Now, we could surely take the 5 Whys even further and discover that we would be better off with an HA router / switch configuration, etc.  While I see that as fair, the above examination exposes a fundamental flaw in our approach to maintaining this environment which needs to be remedied before adding complexity.

New York data center outage

There was a full outage in our New York data center this morning. Things began flapping around 3:30 AM, and then settled down after 10 minutes and we saw no need to panic. At approx 5:00 AM, it happened again. We contacted Peer1, and they felt it must be connectivity and started investigating. Things came up around 5:30 AM, and Peer1 did not find anything. At approx 6:15 it happened again, but this time it was a full outage. Again, Peer1 could not detect anything wrong with the connection. Michael went down to the data center, verified that our router could not talk to the outside world, and then moved the Peer1 network connection from our switch directly to our router. This cleared everything up.
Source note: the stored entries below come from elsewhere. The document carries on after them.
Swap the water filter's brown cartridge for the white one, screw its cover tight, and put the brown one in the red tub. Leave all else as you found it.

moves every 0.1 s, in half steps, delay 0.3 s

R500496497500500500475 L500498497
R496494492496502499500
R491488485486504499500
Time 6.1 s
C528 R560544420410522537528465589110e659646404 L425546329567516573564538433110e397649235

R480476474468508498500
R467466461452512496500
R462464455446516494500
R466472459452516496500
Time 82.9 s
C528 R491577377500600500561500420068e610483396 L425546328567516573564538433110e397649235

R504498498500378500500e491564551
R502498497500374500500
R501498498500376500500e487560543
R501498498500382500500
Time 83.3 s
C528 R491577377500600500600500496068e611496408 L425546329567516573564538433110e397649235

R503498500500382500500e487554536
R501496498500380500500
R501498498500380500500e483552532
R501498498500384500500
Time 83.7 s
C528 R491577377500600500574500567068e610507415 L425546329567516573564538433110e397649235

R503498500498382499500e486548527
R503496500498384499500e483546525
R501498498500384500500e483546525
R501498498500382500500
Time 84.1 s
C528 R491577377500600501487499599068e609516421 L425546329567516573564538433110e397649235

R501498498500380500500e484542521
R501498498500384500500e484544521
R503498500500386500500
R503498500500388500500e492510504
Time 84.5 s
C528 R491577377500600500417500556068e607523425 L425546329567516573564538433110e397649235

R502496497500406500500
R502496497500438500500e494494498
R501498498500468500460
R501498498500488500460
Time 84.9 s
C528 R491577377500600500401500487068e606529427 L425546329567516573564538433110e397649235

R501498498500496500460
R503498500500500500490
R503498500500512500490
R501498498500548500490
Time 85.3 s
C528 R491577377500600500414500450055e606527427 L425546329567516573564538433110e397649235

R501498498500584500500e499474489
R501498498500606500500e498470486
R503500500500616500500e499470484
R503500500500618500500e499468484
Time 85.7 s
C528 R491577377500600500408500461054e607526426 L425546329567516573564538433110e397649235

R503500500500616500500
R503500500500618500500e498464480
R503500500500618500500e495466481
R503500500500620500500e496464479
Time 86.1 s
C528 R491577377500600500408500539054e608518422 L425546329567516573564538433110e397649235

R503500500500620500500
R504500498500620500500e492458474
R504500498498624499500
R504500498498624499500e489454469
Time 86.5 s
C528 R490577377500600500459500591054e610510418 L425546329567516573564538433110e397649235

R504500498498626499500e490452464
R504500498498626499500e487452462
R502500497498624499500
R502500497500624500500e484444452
Reason suggests that there is either a configuration error on the switch as a whole or an issue with just that port. We see no reason to think that the problem is on Peer1’s end. We are still investigating.

Mitigating factors: This outage did not affect FogBugz customers using the Los Angeles data center. Because the outage occurred during the North American night, most North American customers would not have been affected.